Power is commoditized globally, except that there is no local, capable generation utility that can step in. Having two parties complicates the issue commercially as one failure leads to another. Several poorly engineered gas production projects have failed or are failing. With two parties, both can blame each other for delays and failures and may sue the government, who also has to act as a referee. Do we need that? Do they? This is a developing world situation, not North America
The team is not on payroll yet, but largely identified as most have previously worked on the project. See Response #3.

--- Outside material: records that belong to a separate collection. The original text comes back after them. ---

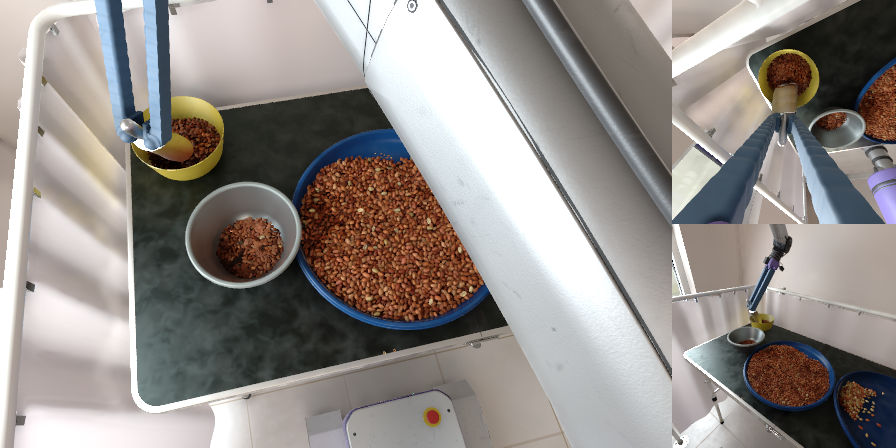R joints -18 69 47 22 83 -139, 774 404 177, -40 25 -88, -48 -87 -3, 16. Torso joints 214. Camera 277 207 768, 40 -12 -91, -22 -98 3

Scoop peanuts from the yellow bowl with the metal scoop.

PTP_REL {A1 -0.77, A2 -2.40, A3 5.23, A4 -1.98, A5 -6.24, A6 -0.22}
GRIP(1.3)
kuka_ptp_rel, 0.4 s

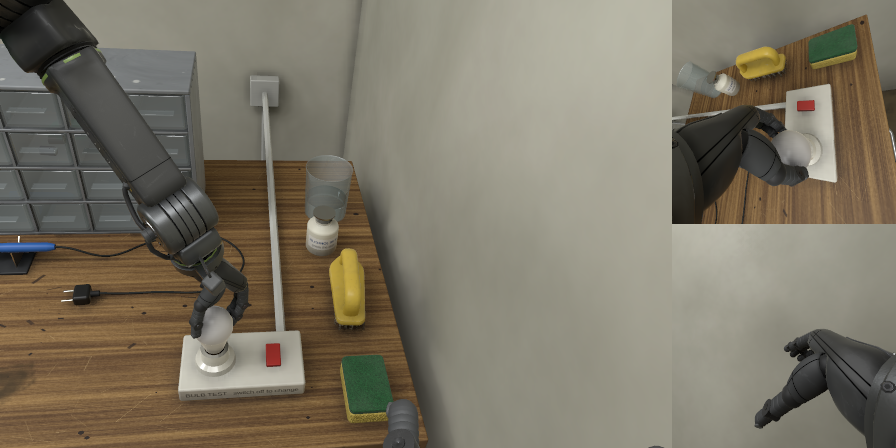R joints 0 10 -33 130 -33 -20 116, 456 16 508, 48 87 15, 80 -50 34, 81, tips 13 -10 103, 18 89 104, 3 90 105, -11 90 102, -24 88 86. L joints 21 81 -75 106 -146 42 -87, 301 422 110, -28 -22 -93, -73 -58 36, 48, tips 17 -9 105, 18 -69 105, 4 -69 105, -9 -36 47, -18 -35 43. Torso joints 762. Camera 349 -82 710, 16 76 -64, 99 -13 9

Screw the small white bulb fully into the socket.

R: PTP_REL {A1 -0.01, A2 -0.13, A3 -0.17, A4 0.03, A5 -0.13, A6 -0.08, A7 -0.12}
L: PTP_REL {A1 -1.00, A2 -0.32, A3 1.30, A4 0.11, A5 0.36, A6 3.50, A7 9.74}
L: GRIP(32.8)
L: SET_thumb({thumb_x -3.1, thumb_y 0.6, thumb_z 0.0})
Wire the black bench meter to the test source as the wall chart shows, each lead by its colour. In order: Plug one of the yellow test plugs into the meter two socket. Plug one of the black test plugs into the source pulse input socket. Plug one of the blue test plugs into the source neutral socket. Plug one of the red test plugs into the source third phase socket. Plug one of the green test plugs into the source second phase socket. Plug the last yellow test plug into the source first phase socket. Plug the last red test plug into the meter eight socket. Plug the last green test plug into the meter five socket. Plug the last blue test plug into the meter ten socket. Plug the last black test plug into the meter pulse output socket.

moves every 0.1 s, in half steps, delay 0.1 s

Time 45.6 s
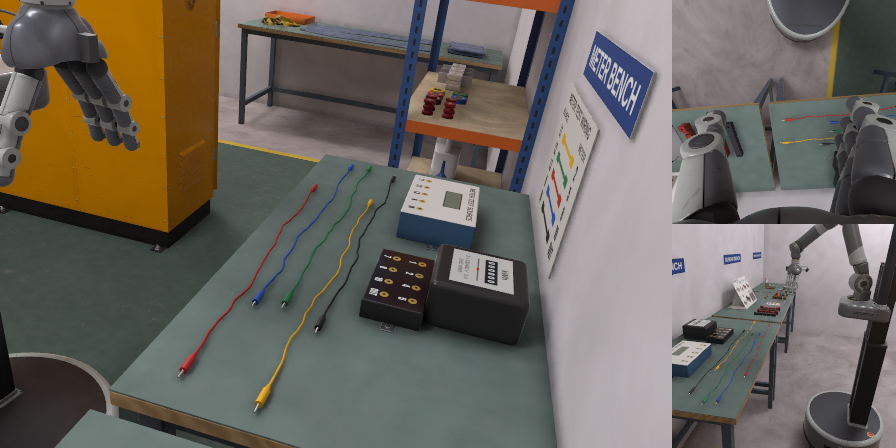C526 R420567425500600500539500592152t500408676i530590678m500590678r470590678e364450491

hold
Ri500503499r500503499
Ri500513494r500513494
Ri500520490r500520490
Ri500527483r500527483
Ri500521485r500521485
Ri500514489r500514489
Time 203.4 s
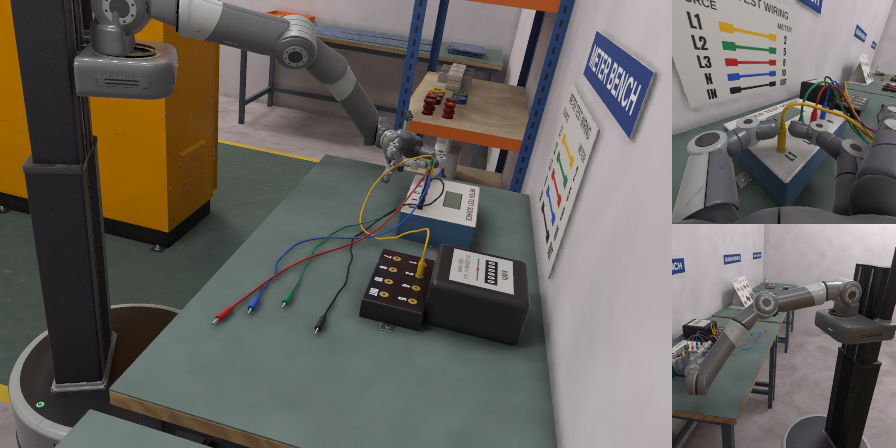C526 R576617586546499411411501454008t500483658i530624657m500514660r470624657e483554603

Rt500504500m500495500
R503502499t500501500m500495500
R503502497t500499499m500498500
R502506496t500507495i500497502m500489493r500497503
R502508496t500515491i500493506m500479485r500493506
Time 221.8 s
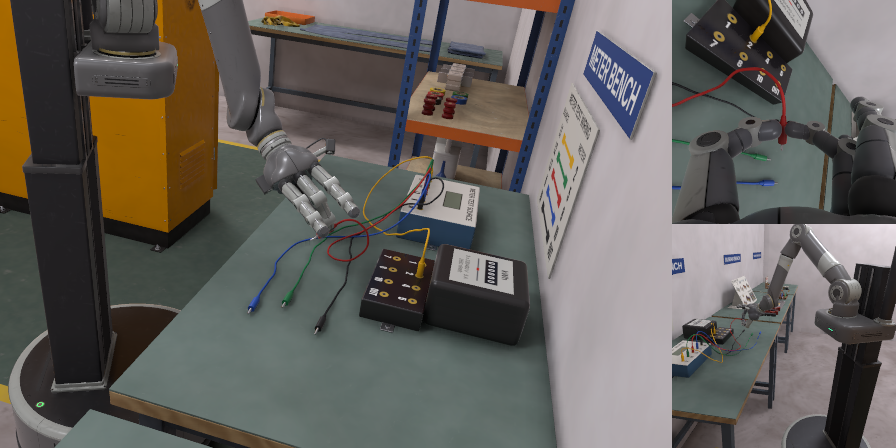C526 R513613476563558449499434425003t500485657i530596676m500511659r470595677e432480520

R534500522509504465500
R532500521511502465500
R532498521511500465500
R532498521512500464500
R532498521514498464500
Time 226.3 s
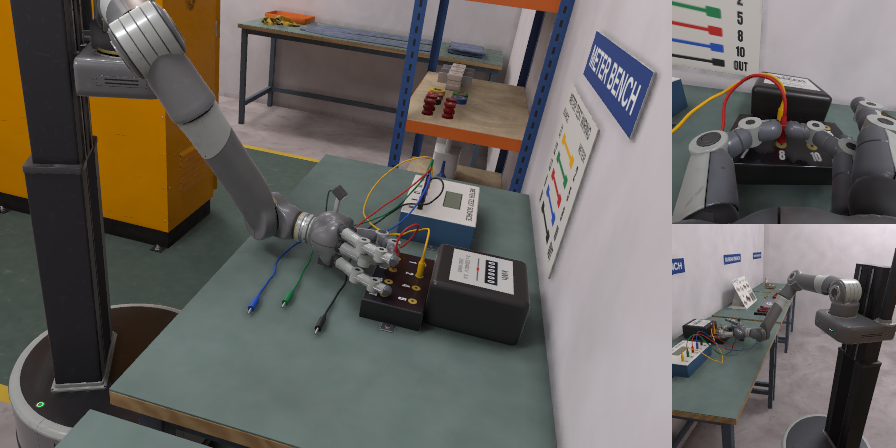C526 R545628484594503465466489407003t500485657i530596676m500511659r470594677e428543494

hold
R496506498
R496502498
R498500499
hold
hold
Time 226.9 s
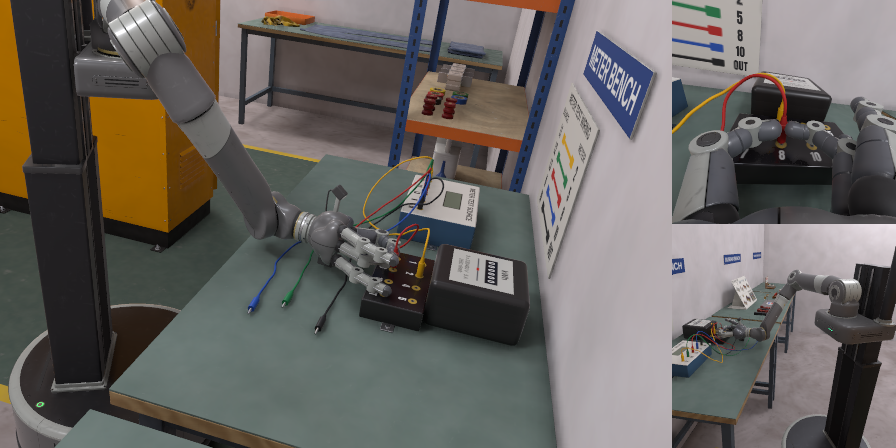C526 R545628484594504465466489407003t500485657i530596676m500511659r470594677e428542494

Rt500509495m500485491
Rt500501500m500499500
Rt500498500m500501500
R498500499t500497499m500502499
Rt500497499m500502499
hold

It’s the other way around with the IFC and World Bank. Hydragas was approached by the World Bank and IFC as their best adjudicated provider of gas extraction capability. We signed an MoU. However, by their own rules we have to develop the project demo to provide “proof-of-performance” before thay can step in with 75% of the funding, as offered. The IFC’s first proposed development funder failed to raise funding and so we’re doing that instead.
We agree on not being a VC play. Other avenues are being pursued.
The technology was purpose-designed for this project, as detailed in Response #4. Two diverse alternate opportunities were identified and conceptually developed. They are 20 times and thousands of times larger than this one, in Australia and the coastal zone of the Arctic Ocean. We plan to get to them.
The customer diversification is a political reality. In the past the customers have had few options and has not chosen well, in terms of granting concessions. It’s difficult to for them make selections in this very novel field of science and engineering. They now have a need and an option to correct that with us offering a far better outcome for them. They get up to five times more power out at a similar unit cost.
Very cheap renewables exist in Africa, mostly a long way away from this lake and not grid connected to this region in quantity yet. The displacement of expensive power will first have to address 4000-5000 MW of diesel rental power in the EAPP, with tariffs more than double what we offer.